Effect of CeO2 and Er2O3 Co-Doping on the Structural and Radiation Shielding Properties of Ceramics: An Experimental and Theoretical Evaluation

Abstract

This study investigates the effects of co-doping CeO2 (cerium oxide) and Er2O3 (erbium oxide) on Al2Si2O5(OH)4-KAlSi3O8-SiO2 ceramics, fabricated via conventional firing and sintering, for photon and neutron shielding applications. Experimental measurements were performed using a133Ba source for gamma-ray shielding and a241Am/Be neutron source for neutron shielding. At 81 key gamma-ray energy, the radiation attenuation properties of C (undoped) and Ce15Er15 (co-doped, containing 15 % CeO2 and 15 % Er2O3) ceramics showed an increase in the mass attenuation coefficient from 0.186 to 1.309 cm2/g and in the linear attenuation coefficient from 0.421 to 3.667 cm-1, while the mean free path (mfp) decreased from 2.280 to 0.281 cm, indicating a clear compositional dependence.
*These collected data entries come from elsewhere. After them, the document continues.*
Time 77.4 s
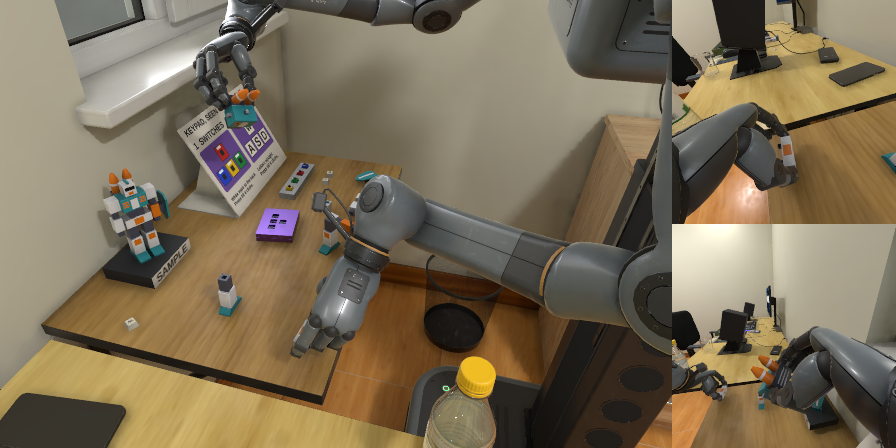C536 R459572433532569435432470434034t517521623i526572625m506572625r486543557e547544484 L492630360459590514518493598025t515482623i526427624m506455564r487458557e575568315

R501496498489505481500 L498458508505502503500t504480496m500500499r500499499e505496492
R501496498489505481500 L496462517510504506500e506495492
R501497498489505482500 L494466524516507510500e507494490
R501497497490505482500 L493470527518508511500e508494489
Theoretical calculations were carried out using the EpiXS program. Among the produced ceramics, the Ce25Er5 sample exhibited the highest neutron absorption rate, reaching 69.39 %. This work presents an innovative approach for co-doping CeO2 and Er2O3 for radiation shielding in ceramics; compared to single oxide doping, this double doping is seen to further enhance both gamma-ray and neutron shielding properties. These results demonstrate that CeO2-and Er2O3-doped ceramics are sustainable, cost-effective, and efficient alternatives for radiation protection in nuclear facilities, medical imaging, and space technologies.